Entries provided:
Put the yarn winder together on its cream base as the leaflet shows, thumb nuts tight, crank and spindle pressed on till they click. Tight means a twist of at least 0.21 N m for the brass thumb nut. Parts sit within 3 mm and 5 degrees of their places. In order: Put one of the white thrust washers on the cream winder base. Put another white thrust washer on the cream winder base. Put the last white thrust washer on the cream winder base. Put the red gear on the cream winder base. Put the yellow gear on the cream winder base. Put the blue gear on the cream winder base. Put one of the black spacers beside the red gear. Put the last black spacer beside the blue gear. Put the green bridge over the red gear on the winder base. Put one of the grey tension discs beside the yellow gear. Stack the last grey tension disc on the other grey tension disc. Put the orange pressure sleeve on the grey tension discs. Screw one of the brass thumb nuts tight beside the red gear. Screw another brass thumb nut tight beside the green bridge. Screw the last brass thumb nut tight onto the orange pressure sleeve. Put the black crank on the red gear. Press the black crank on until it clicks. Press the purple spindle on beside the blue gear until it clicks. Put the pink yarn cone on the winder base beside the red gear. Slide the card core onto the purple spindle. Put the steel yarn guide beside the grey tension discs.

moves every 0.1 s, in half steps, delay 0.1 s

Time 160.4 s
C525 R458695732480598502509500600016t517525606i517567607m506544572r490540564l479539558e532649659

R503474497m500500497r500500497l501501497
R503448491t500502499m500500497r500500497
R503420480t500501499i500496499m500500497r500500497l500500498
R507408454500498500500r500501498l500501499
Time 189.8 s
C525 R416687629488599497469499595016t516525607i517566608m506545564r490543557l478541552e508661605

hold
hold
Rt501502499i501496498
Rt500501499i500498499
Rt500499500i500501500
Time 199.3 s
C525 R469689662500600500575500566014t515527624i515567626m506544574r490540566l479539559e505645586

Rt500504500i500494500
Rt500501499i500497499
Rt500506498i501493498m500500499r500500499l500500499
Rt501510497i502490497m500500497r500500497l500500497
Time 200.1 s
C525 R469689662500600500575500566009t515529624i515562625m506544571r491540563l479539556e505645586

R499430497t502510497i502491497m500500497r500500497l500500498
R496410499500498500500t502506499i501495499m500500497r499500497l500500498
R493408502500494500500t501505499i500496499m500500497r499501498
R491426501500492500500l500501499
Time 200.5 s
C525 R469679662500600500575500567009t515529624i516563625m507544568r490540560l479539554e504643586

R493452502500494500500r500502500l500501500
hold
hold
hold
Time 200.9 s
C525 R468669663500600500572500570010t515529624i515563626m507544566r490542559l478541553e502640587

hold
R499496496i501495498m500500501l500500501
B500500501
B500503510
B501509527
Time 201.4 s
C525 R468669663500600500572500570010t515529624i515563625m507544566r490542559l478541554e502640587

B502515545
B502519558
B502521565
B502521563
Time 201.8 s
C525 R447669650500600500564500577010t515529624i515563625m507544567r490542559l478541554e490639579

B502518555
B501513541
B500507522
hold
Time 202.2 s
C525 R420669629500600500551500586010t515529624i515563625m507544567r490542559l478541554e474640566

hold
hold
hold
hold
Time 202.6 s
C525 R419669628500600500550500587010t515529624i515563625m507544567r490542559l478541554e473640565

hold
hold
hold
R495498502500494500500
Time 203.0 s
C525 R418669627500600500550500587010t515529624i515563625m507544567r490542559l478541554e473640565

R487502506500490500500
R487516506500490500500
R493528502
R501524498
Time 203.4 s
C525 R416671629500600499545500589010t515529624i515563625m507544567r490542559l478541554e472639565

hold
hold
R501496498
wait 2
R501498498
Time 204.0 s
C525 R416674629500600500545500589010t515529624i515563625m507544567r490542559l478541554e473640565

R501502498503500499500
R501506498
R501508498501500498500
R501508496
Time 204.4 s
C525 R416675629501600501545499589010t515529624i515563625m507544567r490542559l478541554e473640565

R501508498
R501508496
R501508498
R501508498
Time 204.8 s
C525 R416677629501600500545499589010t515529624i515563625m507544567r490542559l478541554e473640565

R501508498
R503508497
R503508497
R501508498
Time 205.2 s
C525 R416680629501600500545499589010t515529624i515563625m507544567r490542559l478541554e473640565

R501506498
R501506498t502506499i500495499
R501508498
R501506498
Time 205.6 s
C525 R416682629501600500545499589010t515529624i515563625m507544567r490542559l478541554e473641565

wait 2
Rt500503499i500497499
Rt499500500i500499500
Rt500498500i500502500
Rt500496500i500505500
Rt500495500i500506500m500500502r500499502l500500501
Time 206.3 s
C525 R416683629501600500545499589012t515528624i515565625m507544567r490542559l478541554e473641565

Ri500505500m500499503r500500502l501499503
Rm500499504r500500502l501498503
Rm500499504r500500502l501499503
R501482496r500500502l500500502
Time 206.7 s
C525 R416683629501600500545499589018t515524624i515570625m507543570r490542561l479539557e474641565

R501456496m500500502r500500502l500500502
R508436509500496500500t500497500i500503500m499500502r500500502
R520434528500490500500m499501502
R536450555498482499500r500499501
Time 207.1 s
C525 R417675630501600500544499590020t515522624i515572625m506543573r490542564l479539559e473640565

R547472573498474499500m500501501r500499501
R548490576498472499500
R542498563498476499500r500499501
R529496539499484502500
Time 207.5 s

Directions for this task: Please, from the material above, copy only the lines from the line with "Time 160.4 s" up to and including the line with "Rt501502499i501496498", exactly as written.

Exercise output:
Time 160.4 s
C525 R458695732480598502509500600016t517525606i517567607m506544572r490540564l479539558e532649659

R503474497m500500497r500500497l501501497
R503448491t500502499m500500497r500500497
R503420480t500501499i500496499m500500497r500500497l500500498
R507408454500498500500r500501498l500501499
Time 189.8 s
C525 R416687629488599497469499595016t516525607i517566608m506545564r490543557l478541552e508661605

hold
hold
Rt501502499i501496498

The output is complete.